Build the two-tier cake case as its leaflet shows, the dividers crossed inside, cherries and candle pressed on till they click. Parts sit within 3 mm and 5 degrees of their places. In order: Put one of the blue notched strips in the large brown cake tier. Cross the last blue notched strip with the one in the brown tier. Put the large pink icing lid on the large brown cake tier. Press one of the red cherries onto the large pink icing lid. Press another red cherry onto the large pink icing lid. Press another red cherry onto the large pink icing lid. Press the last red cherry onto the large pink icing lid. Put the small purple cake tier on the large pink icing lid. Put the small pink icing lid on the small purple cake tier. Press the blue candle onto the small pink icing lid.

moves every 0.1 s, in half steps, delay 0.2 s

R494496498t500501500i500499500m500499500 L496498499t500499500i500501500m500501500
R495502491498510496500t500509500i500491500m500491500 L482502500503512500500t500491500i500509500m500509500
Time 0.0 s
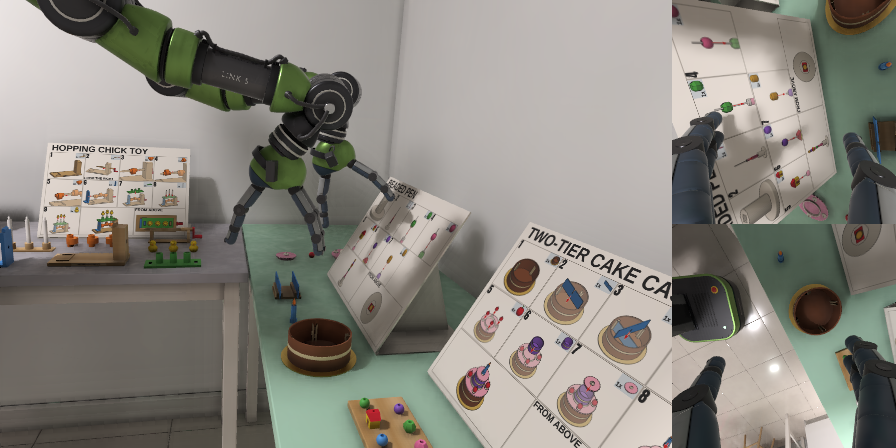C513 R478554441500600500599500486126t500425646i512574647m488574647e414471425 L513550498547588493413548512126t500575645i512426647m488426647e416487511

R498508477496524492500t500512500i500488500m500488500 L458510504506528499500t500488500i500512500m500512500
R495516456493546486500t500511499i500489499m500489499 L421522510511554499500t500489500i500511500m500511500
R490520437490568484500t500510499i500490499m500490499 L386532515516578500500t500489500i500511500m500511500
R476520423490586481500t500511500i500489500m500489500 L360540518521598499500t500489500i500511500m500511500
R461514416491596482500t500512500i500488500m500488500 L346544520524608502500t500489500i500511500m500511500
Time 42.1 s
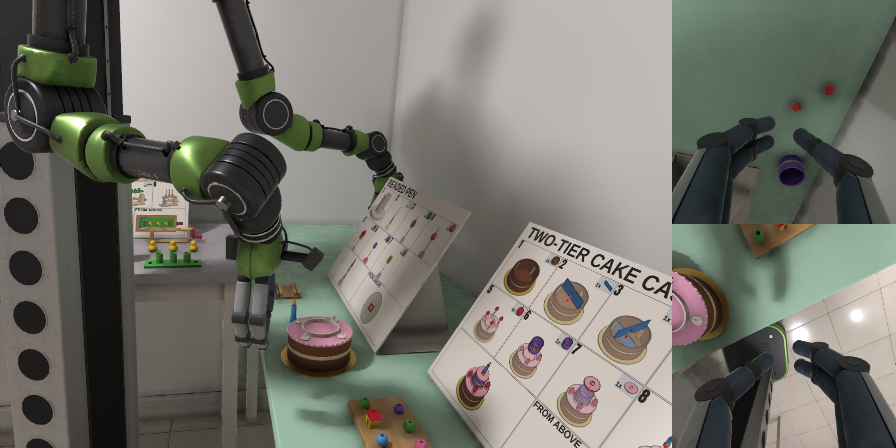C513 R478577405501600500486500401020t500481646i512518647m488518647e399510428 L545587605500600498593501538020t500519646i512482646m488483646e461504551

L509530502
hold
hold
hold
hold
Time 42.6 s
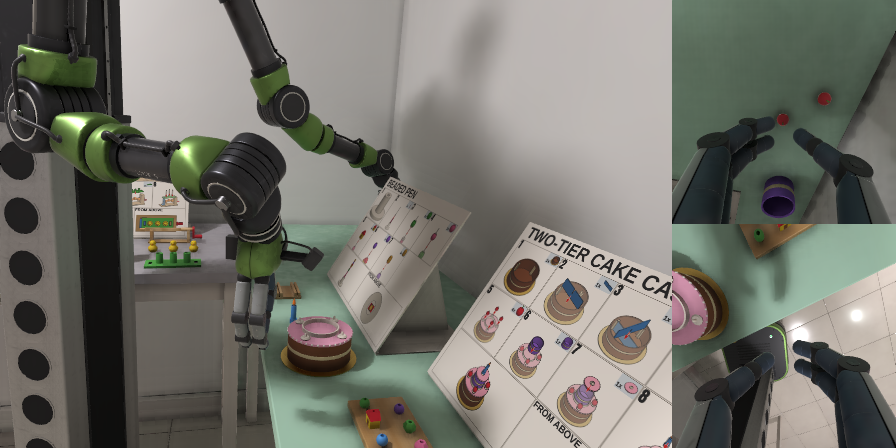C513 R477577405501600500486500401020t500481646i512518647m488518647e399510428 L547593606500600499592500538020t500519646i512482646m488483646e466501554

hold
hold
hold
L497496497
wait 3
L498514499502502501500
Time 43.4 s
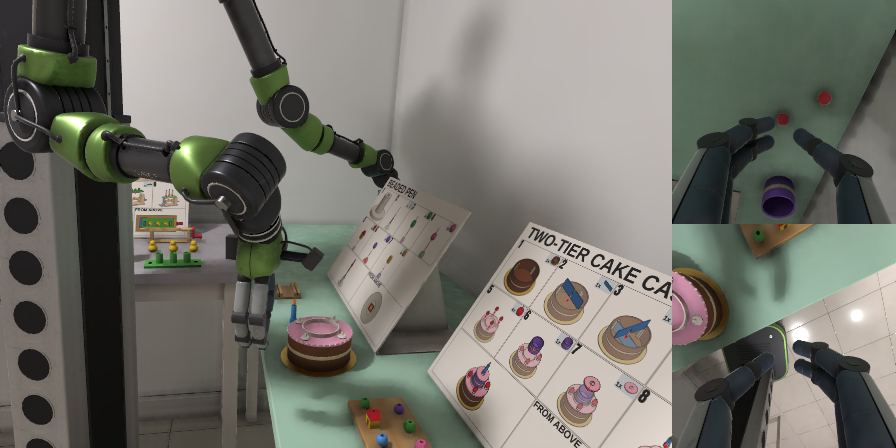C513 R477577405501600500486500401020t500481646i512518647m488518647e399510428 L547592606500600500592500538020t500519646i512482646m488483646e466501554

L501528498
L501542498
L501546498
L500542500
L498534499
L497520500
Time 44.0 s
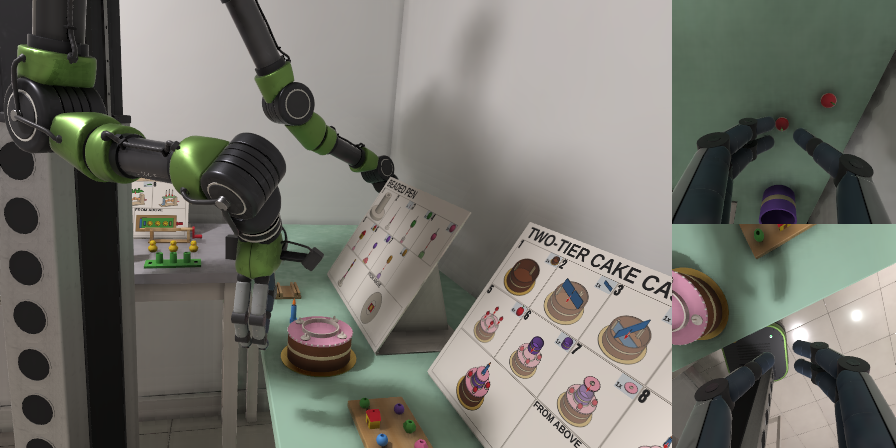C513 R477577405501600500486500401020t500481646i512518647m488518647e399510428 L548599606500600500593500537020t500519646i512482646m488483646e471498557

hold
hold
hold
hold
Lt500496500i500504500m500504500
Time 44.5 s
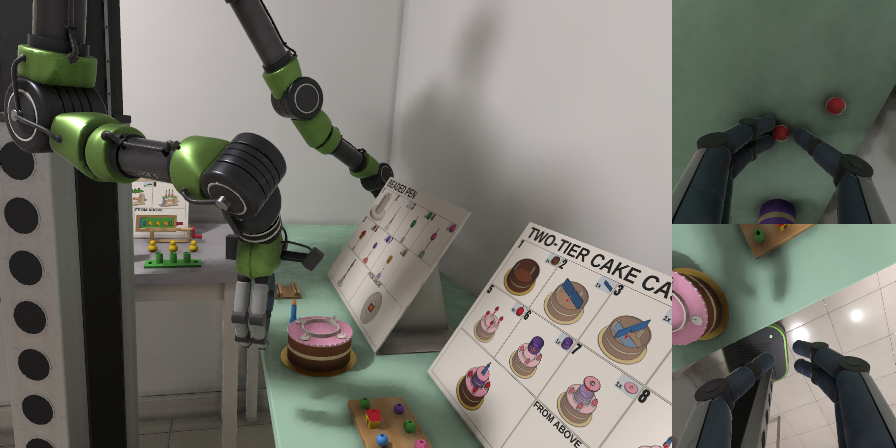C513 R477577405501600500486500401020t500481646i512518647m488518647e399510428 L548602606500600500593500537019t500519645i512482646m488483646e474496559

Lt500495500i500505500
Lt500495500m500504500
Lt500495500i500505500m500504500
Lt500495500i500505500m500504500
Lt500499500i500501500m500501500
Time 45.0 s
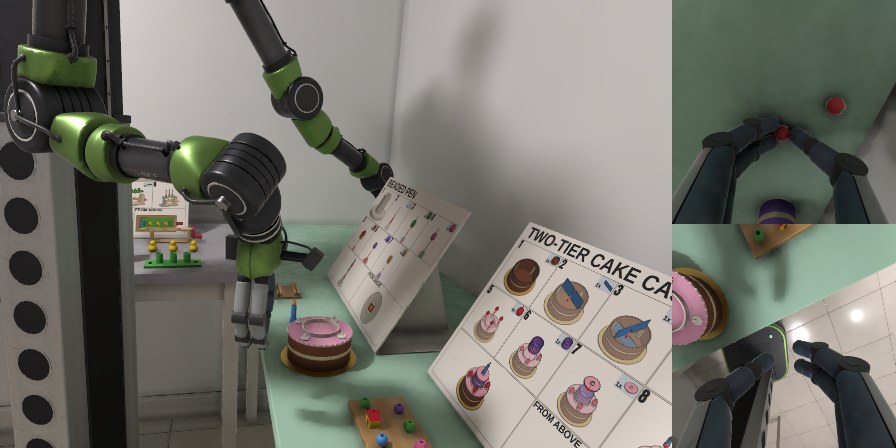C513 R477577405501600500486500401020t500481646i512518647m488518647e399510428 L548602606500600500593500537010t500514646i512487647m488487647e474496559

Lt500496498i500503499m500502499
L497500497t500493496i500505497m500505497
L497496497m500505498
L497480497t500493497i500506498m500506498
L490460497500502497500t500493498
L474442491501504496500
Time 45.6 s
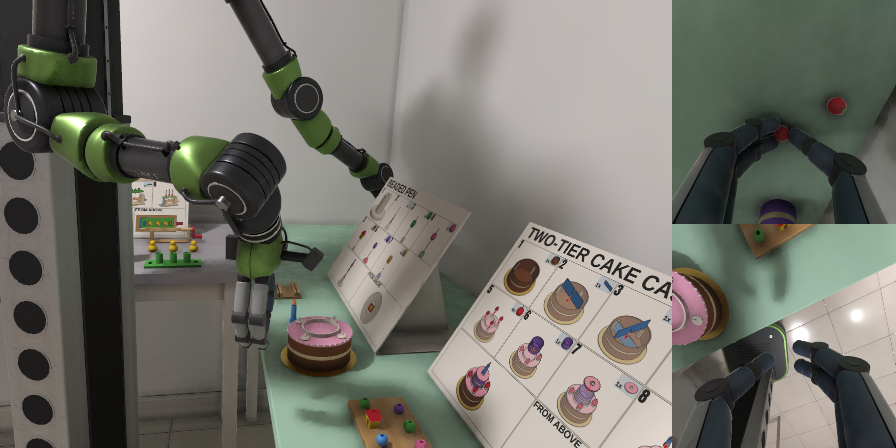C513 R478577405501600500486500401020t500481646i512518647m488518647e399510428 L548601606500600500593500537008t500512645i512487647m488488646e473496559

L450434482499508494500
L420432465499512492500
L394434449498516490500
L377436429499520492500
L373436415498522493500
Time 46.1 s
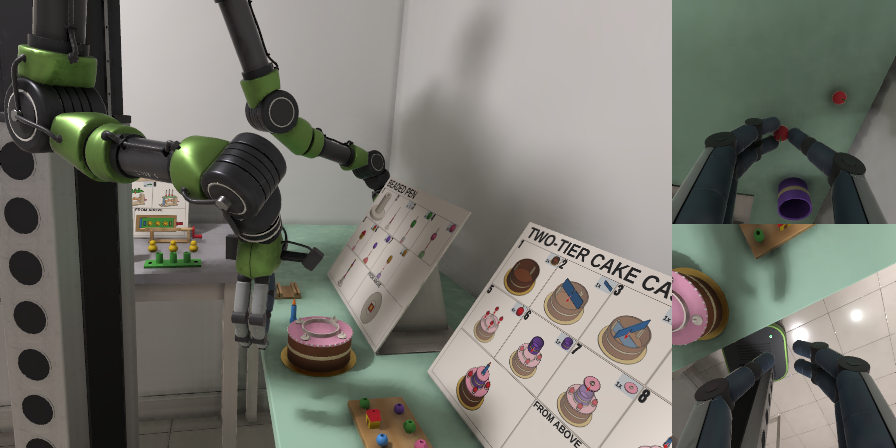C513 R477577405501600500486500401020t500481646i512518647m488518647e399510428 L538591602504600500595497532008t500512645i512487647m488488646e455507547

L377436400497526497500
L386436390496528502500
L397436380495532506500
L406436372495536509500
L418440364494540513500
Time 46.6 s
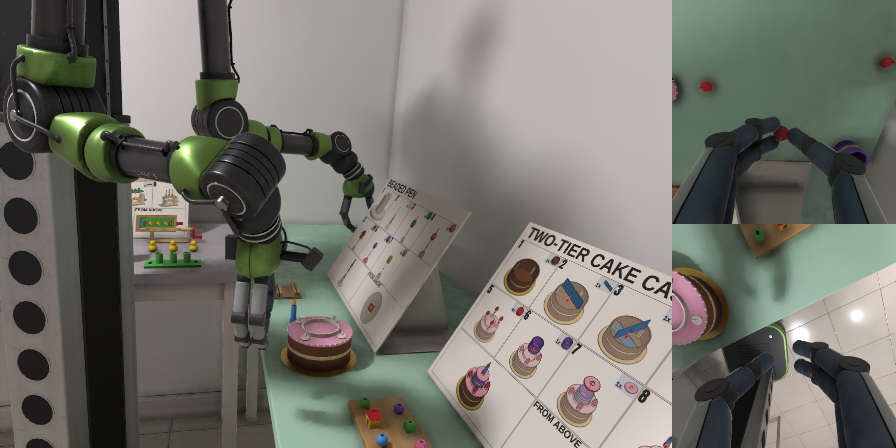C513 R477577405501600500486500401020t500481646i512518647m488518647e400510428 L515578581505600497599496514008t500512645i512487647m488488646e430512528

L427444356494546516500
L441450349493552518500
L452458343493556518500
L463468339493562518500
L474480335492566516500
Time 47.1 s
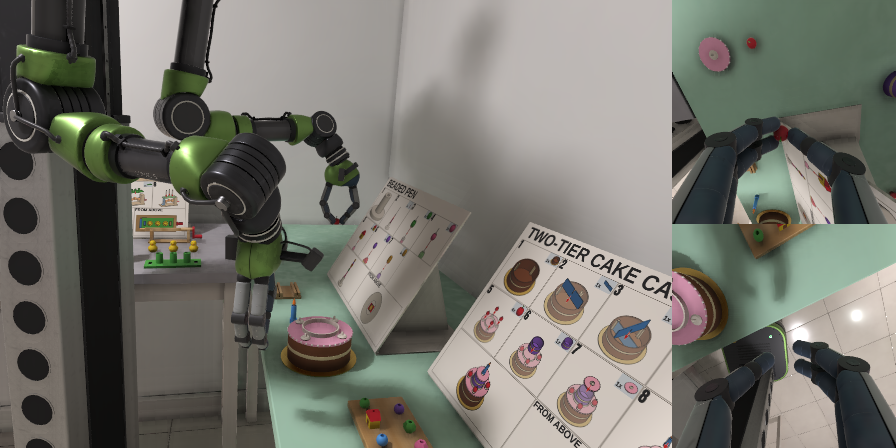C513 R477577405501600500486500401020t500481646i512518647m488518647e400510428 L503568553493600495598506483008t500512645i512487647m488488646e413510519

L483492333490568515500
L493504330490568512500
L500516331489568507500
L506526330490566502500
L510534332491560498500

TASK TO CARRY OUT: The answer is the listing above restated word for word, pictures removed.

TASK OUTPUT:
Build the two-tier cake case as its leaflet shows, the dividers crossed inside, cherries and candle pressed on till they click. Parts sit within 3 mm and 5 degrees of their places. In order: Put one of the blue notched strips in the large brown cake tier. Cross the last blue notched strip with the one in the brown tier. Put the large pink icing lid on the large brown cake tier. Press one of the red cherries onto the large pink icing lid. Press another red cherry onto the large pink icing lid. Press another red cherry onto the large pink icing lid. Press the last red cherry onto the large pink icing lid. Put the small purple cake tier on the large pink icing lid. Put the small pink icing lid on the small purple cake tier. Press the blue candle onto the small pink icing lid.

moves every 0.1 s, in half steps, delay 0.2 s

R494496498t500501500i500499500m500499500 L496498499t500499500i500501500m500501500
R495502491498510496500t500509500i500491500m500491500 L482502500503512500500t500491500i500509500m500509500
Time 0.0 s
C513 R478554441500600500599500486126t500425646i512574647m488574647e414471425 L513550498547588493413548512126t500575645i512426647m488426647e416487511

R498508477496524492500t500512500i500488500m500488500 L458510504506528499500t500488500i500512500m500512500
R495516456493546486500t500511499i500489499m500489499 L421522510511554499500t500489500i500511500m500511500
R490520437490568484500t500510499i500490499m500490499 L386532515516578500500t500489500i500511500m500511500
R476520423490586481500t500511500i500489500m500489500 L360540518521598499500t500489500i500511500m500511500
R461514416491596482500t500512500i500488500m500488500 L346544520524608502500t500489500i500511500m500511500
Time 42.1 s
C513 R478577405501600500486500401020t500481646i512518647m488518647e399510428 L545587605500600498593501538020t500519646i512482646m488483646e461504551

L509530502
hold
hold
hold
hold
Time 42.6 s
C513 R477577405501600500486500401020t500481646i512518647m488518647e399510428 L547593606500600499592500538020t500519646i512482646m488483646e466501554

hold
hold
hold
L497496497
wait 3
L498514499502502501500
Time 43.4 s
C513 R477577405501600500486500401020t500481646i512518647m488518647e399510428 L547592606500600500592500538020t500519646i512482646m488483646e466501554

L501528498
L501542498
L501546498
L500542500
L498534499
L497520500
Time 44.0 s
C513 R477577405501600500486500401020t500481646i512518647m488518647e399510428 L548599606500600500593500537020t500519646i512482646m488483646e471498557

hold
hold
hold
hold
Lt500496500i500504500m500504500
Time 44.5 s
C513 R477577405501600500486500401020t500481646i512518647m488518647e399510428 L548602606500600500593500537019t500519645i512482646m488483646e474496559

Lt500495500i500505500
Lt500495500m500504500
Lt500495500i500505500m500504500
Lt500495500i500505500m500504500
Lt500499500i500501500m500501500
Time 45.0 s
C513 R477577405501600500486500401020t500481646i512518647m488518647e399510428 L548602606500600500593500537010t500514646i512487647m488487647e474496559

Lt500496498i500503499m500502499
L497500497t500493496i500505497m500505497
L497496497m500505498
L497480497t500493497i500506498m500506498
L490460497500502497500t500493498
L474442491501504496500
Time 45.6 s
C513 R478577405501600500486500401020t500481646i512518647m488518647e399510428 L548601606500600500593500537008t500512645i512487647m488488646e473496559

L450434482499508494500
L420432465499512492500
L394434449498516490500
L377436429499520492500
L373436415498522493500
Time 46.1 s
C513 R477577405501600500486500401020t500481646i512518647m488518647e399510428 L538591602504600500595497532008t500512645i512487647m488488646e455507547

L377436400497526497500
L386436390496528502500
L397436380495532506500
L406436372495536509500
L418440364494540513500
Time 46.6 s
C513 R477577405501600500486500401020t500481646i512518647m488518647e400510428 L515578581505600497599496514008t500512645i512487647m488488646e430512528

L427444356494546516500
L441450349493552518500
L452458343493556518500
L463468339493562518500
L474480335492566516500
Time 47.1 s
C513 R477577405501600500486500401020t500481646i512518647m488518647e400510428 L503568553493600495598506483008t500512645i512487647m488488646e413510519

L483492333490568515500
L493504330490568512500
L500516331489568507500
L506526330490566502500
L510534332491560498500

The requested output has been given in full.